Dhruv Jain receives Google funding for enhanced sound awareness for deaf and hard-of-hearing individuals
Dhruv Jain, assistant professor of computer science and engineering at the University of Michigan, has received a $75,000 grant from the Google Academic Research Awards program for his project titled “Enhancing Auditory Scene Understanding for Deaf and Hard of Hearing People.” Working together with CSE master’s student Leo Wu, Jain aims to transform how deaf and hard-of-hearing (DHH) individuals perceive and interact with their acoustic environments.

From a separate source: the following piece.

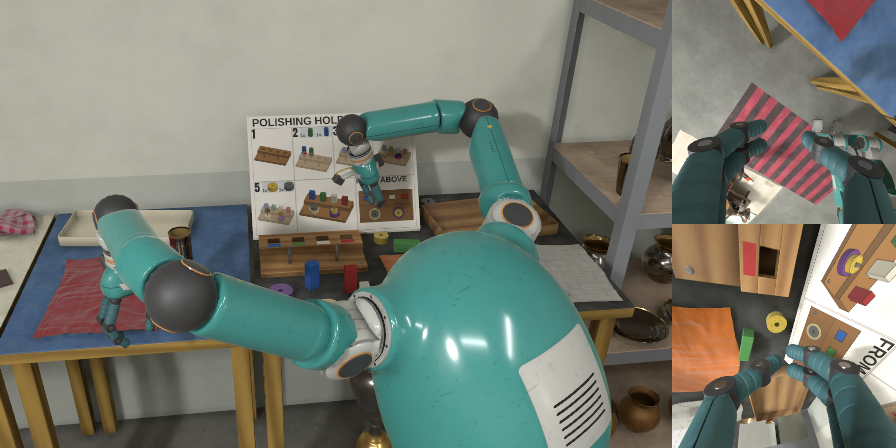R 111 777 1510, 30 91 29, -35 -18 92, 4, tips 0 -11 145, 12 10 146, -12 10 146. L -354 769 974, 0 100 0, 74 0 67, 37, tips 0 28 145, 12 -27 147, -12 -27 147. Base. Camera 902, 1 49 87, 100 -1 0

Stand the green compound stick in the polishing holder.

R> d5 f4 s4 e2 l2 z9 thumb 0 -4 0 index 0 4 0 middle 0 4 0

The Google Academic Research Awards program aims to support cutting-edge research in computer science and related fields. Each year, Google funds a select number of proposals that demonstrate potential for significant technological impact and relevance to current challenges in the field.
Jain and Wu’s project seeks to address the limitations of existing sound awareness systems by leveraging state-of-the-art machine learning models to provide nuanced auditory scene information to DHH users, such as the source of a sound, its distance, importance, or a sequence of events. These detailed auditory cues can play a critical role in ensuring safety, facilitating communication, and generally enhancing their overall awareness.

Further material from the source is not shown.